I also read two older books (1962 and 1955) that explore female power and fear in ways that could be considered in the family line of Gaitskill. We Have Always Lived in the Castle by Shirley Jackson is a short novel told from the first person point of view of an adolescent girl who's a weird limb of a withering aristocratic family tree being threatened by an increasingly emboldened township of common folk. The story casts an spell of low-grade horror that's both intriguing and unsettling, so you could probably read this book as an allegory for the slow-motion weird-world horror/suspense of adolescence itself.

Bonjour Tristesse is the first novel by a French writer named Francoise Sagan. She wrote it at eighteen, and the subject, writing from the first person about recent events, is not much older. The setting is lush and glamorous with cigarette smoke and salt air and convertibles, so it's a little like Don Draper and daughter in France, but if the daughter was the the one with the Draperish manipulative skill and lack of moral center. Short, summery and linear, it's a commendable beach read.

Friday, May 13, 2016

Escape

I was listening to Slate Culture Gabfest which is a podcast that I have deleted from my feed in exasperation several times, but has wormed its snobby, blathery, self-importanty way back into my regular listenership, for now. Anyway, I was listening to this segment about book clubs and the gender-specificity of book clubs -- namely, that they tend to be groups of women. Partly because women (fact) read disproportionately more than men, especially more fiction. So all this made me wonder: what are the personal and social purposes of a book club, and why do women read more? But most of all, why do I read?

What I realized is that the very top reason I read, really, is because I like to go away. A focused reading experience disappears me. (Aside: in the classic and eternal division of people who would choose invisibility vs people who would choose flying, I would choose flying every time.) When I read intently, I lose time, I forget my body. If there is nothing to argue with, assimilate or criticize, my only thoughts are the words on the page. So that's primarily going to be the experience of fiction or memoir. And, treading lightly around the gender police, I believe women have more incentive and more predilection to enjoy being vanished like that.
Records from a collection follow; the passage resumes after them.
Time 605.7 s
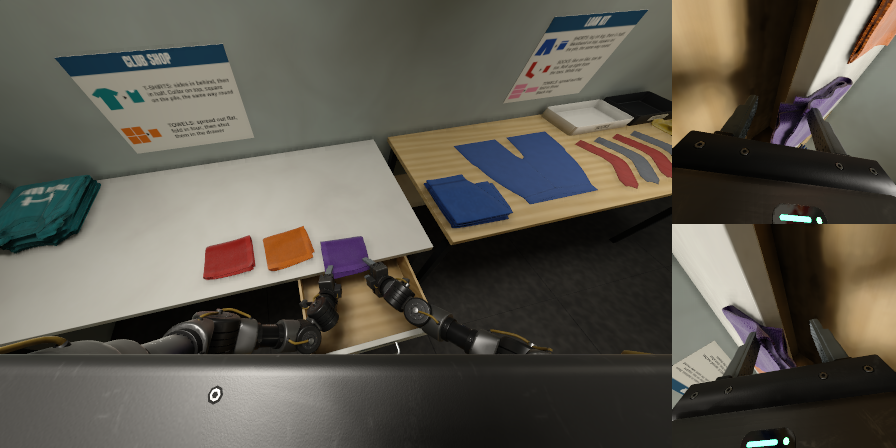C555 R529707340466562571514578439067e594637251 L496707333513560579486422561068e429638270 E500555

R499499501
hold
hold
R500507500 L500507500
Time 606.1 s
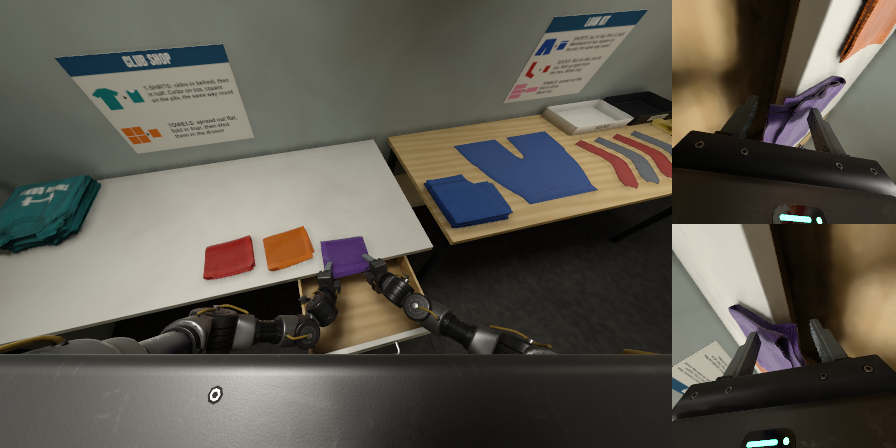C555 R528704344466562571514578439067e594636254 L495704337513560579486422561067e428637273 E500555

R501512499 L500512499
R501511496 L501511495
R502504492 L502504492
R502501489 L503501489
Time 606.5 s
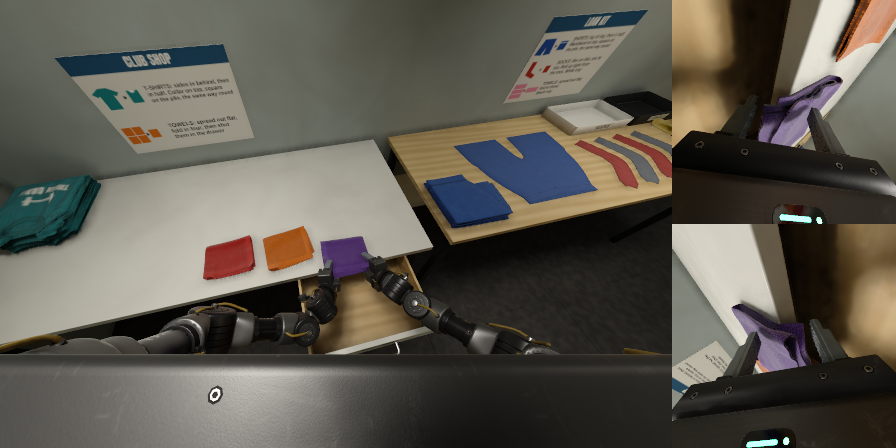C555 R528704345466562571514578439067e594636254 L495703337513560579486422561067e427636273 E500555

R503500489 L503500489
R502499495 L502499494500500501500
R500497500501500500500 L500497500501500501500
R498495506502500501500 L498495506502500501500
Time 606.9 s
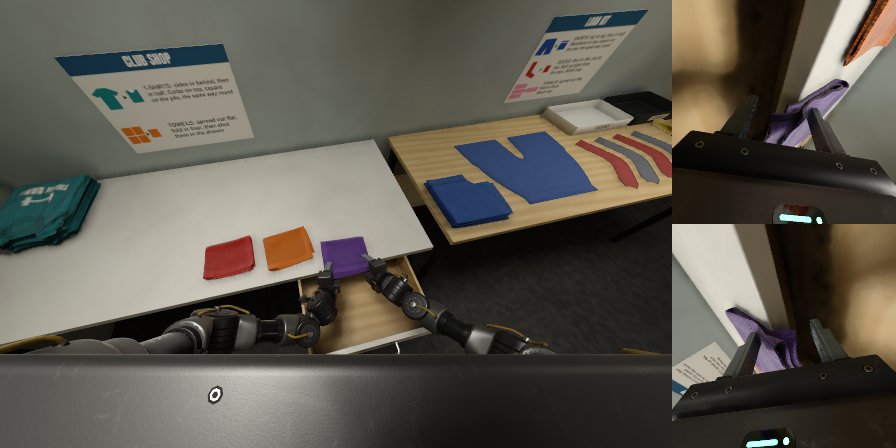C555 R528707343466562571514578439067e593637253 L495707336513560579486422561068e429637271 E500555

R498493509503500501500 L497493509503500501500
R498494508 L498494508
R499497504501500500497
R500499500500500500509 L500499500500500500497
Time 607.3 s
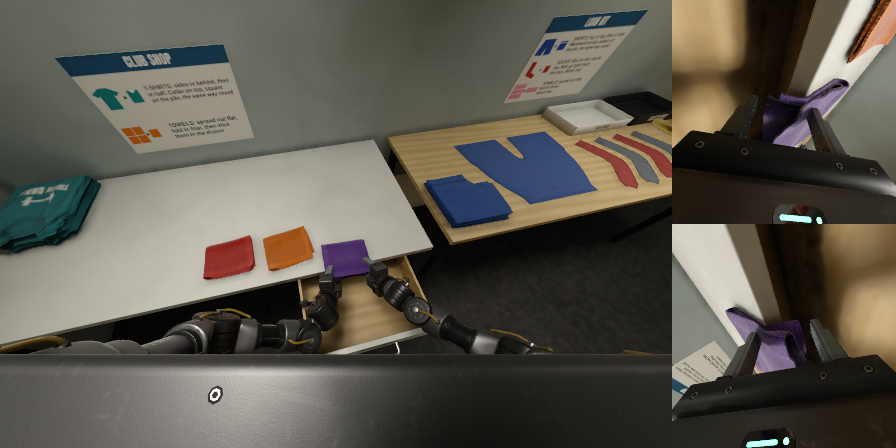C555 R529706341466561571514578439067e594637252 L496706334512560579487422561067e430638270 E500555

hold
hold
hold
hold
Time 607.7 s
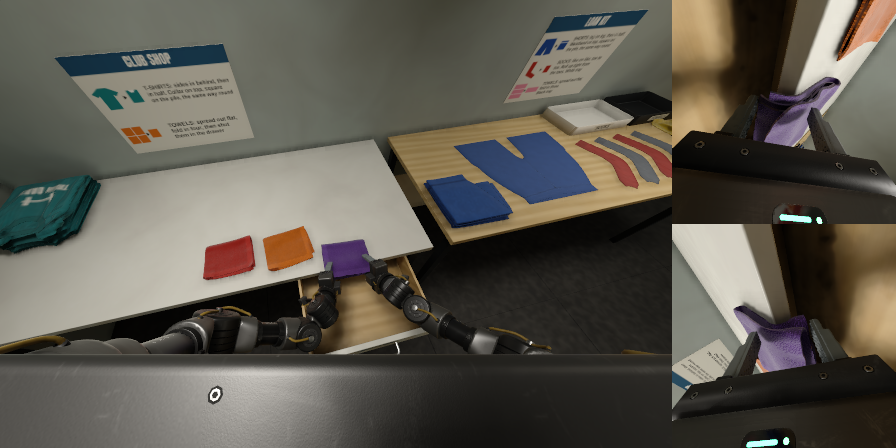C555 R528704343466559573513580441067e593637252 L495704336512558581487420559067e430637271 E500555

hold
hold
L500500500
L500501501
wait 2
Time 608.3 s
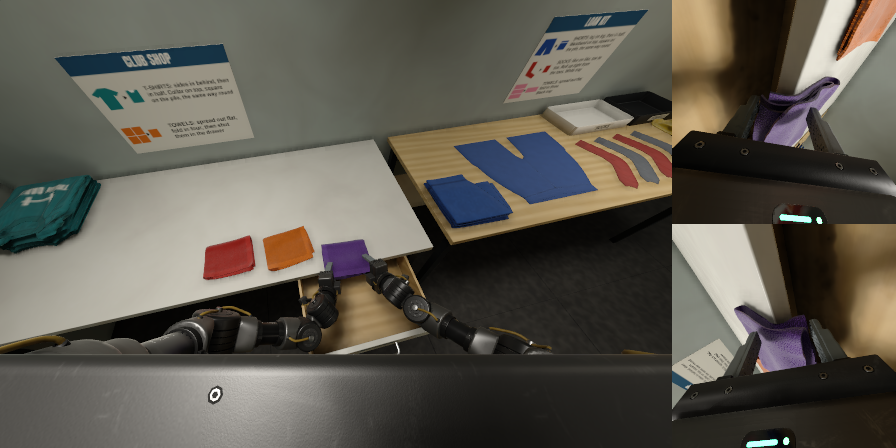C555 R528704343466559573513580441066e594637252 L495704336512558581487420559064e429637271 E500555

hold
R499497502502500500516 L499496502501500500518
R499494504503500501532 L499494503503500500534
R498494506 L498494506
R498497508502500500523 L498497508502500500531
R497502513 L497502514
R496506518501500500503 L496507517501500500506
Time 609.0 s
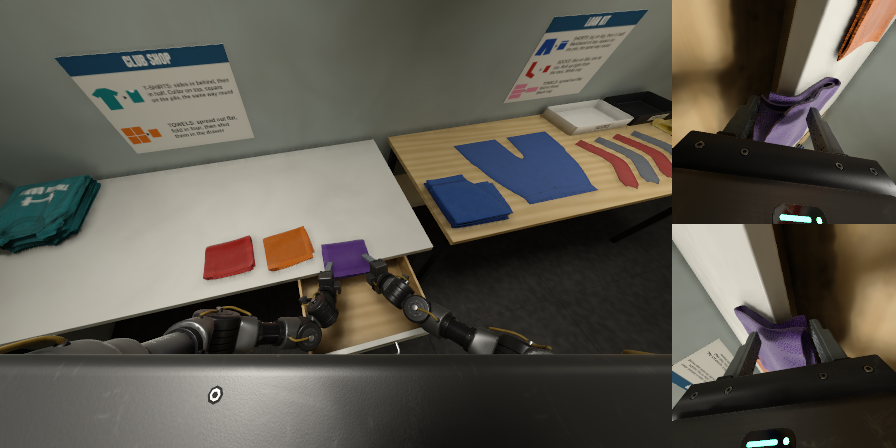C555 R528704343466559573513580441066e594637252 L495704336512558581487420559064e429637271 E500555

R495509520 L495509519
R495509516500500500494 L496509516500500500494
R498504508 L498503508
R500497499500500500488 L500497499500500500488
Speaking of the gender police. Presenting the memoir of Carrie Brownstein (she of Sleater Kinney and Portlandia fame), Hunger Makes Me A Modern Girl. This is a lean book. Its spareness makes sense coming from a songwriter -- it feels like there's a lot between the lines,  but that it would be uncool to ask for more story than what you're being given. There are parts that are a "just the facts ma'am" reporting of events, and there are parts that feel like a grad student thesis, both of which styles feel like they're designed to keep the reader at a safe distance. Then, too, there are flashes of humor and hints of vulnerability, lines that transmit the best kind of nostalgia, and the wryest kind of remembering. Above all, it was inspiring to read about someone committing to their calling with such grit.
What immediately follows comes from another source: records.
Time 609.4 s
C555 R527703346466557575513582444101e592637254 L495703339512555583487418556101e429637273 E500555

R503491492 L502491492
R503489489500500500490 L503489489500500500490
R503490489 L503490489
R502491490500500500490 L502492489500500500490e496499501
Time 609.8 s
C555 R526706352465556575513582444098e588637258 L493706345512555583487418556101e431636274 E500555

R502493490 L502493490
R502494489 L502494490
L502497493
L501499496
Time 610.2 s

The Mare, by Mary Gaitskill. A woman, a girl, her mother and a horse. Color, class, womanhood, desire. This is a book of beautiful voices. It has a horse's trotting pace, as the short chapters bounce among first-person accounts of the story. I loved that Mary Gaitskill took liberties with the interiority of the girl -- she doesn't tell her story like any child that has ever existed, but there is an element of the fairy tale mixed into the bones of this book, and for me it worked. I'm going to add her other novels to my list.